Frustration and the Kinetic Repartitioning Mechanism of Substrate Inhibition in Enzyme Catalysis

Affiliations

Frustration and the Kinetic Repartitioning Mechanism of Substrate Inhibition in Enzyme Catalysis

Yangyang Zhang et al. J Phys Chem B. .

Abstract

Substrate inhibition, whereby enzymatic activity decreases with excess substrate after reaching a maximum turnover rate, is among the most elusive phenomena in enzymatic catalysis.

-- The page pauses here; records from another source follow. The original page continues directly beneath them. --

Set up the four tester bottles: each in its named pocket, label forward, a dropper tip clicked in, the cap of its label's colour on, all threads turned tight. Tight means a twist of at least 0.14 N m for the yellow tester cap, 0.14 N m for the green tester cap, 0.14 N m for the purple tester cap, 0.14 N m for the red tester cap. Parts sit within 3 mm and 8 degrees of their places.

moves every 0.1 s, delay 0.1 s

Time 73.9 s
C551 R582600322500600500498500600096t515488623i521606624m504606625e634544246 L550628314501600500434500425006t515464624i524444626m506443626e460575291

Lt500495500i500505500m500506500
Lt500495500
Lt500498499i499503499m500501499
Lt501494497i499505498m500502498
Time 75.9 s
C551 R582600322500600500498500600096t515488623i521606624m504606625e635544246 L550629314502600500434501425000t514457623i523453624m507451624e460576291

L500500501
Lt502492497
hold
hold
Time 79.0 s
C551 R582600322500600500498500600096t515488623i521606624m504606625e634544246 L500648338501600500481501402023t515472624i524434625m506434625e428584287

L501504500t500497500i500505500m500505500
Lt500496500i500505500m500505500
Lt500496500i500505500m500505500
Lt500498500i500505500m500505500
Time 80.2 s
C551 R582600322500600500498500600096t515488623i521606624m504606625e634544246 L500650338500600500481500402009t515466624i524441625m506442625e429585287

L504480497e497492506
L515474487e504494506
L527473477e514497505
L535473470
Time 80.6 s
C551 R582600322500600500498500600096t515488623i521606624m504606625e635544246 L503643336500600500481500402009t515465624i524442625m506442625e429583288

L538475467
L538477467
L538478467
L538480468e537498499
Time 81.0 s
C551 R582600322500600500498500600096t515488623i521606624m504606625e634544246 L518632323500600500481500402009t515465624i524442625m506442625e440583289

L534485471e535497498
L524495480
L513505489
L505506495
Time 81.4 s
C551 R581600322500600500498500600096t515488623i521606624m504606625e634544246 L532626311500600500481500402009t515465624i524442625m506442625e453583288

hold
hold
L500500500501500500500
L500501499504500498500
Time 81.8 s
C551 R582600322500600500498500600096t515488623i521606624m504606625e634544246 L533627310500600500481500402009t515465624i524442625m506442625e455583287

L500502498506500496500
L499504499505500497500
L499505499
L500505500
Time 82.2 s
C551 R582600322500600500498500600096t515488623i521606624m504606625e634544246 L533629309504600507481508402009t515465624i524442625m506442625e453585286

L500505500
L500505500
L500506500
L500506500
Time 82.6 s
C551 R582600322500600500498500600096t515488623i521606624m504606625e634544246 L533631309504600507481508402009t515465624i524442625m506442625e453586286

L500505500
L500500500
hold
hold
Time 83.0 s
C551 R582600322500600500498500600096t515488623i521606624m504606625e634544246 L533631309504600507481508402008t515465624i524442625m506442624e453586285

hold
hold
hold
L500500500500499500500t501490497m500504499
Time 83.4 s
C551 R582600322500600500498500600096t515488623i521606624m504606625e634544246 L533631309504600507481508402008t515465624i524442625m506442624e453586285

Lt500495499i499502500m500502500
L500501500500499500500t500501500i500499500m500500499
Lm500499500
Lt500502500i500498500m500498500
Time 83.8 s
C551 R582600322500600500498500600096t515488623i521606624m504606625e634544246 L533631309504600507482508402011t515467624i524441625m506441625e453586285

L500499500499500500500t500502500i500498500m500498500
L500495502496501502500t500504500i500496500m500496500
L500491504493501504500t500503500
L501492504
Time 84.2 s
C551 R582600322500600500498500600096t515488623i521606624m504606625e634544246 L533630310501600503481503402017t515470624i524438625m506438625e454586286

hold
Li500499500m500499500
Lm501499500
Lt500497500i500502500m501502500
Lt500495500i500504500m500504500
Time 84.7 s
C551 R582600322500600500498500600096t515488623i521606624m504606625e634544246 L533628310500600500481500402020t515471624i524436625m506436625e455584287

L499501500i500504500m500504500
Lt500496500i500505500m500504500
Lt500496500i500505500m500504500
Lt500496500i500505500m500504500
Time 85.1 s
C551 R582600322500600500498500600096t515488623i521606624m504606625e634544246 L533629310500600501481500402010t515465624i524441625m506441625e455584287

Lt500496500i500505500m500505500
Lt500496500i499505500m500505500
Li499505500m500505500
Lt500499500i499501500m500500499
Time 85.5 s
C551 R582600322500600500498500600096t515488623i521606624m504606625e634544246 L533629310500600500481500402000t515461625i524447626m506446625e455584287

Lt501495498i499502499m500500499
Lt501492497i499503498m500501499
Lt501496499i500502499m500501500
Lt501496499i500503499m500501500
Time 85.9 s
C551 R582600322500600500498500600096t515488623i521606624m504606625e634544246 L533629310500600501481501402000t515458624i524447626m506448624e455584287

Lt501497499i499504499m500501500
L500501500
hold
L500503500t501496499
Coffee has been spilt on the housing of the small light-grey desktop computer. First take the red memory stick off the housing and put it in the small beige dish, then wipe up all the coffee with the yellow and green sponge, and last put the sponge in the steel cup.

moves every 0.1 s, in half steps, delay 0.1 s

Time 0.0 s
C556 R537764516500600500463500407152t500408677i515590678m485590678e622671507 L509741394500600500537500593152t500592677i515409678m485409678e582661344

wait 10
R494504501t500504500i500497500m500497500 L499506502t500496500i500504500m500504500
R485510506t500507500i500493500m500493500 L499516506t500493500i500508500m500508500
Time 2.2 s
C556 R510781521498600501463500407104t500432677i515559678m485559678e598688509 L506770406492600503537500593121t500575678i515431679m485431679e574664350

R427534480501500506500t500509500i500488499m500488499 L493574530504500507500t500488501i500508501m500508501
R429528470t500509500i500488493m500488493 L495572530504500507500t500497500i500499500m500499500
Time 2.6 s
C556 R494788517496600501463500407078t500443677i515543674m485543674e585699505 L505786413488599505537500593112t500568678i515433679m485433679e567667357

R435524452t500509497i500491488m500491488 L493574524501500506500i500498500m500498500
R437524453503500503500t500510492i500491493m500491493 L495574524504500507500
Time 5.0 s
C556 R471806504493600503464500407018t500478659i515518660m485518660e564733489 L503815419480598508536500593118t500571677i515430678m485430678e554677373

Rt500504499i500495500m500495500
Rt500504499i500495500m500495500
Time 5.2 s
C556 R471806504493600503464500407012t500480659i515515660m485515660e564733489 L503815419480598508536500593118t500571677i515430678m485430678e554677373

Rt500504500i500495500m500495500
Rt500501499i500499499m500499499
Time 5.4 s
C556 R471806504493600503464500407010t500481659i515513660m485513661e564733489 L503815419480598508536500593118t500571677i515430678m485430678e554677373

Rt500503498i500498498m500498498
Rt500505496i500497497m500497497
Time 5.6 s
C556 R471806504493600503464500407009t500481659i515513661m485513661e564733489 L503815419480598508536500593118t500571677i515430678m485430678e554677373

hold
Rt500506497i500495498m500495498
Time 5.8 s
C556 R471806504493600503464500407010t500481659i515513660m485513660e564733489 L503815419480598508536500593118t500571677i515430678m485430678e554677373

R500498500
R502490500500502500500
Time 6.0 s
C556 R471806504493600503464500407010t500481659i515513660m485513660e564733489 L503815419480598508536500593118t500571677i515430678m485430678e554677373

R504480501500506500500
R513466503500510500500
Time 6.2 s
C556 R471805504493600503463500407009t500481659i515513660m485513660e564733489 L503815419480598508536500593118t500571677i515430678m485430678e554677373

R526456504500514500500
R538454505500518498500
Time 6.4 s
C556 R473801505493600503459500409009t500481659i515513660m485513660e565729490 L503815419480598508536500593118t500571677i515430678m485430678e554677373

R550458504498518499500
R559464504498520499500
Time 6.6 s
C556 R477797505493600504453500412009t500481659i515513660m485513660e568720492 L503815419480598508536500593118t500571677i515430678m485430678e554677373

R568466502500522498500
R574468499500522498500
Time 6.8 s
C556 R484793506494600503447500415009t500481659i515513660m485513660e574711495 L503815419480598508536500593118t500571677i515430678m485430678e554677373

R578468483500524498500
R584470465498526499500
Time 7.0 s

Here, based on a dynamic energy landscape model, we investigate the underlying mechanism by performing molecular simulations and frustration analysis for a model enzyme adenylate kinase (AdK), which catalyzes the phosphoryl transfer reaction ATP + AMP ⇋ ADP + ADP. Intriguingly, these reveal a kinetic repartitioning mechanism of substrate inhibition, whereby excess substrate AMP suppresses the population of an energetically frustrated, but kinetically activated, catalytic pathway going through a substrate (ATP)-product (ADP) cobound complex with steric incompatibility. Such a frustrated pathway plays a crucial role in facilitating the bottleneck product ADP release, and its suppression by excess substrate AMP leads to a slow down of product release and overall turnover. The simulation results directly demonstrate that substrate inhibition arises from the rate-limiting product-release step, instead of the steps for populating the catalytically competent complex as often suggested in previous works. Furthermore, there is a tight interplay between the enzyme conformational equilibrium and the extent of substrate inhibition. Mutations biasing to more closed conformations tend to enhance substrate inhibition. We also characterized the key features of single-molecule enzyme kinetics with substrate inhibition effect. We propose that the above molecular mechanism of substrate inhibition may be relevant to other multisubstrate enzymes in which product release is the bottleneck step.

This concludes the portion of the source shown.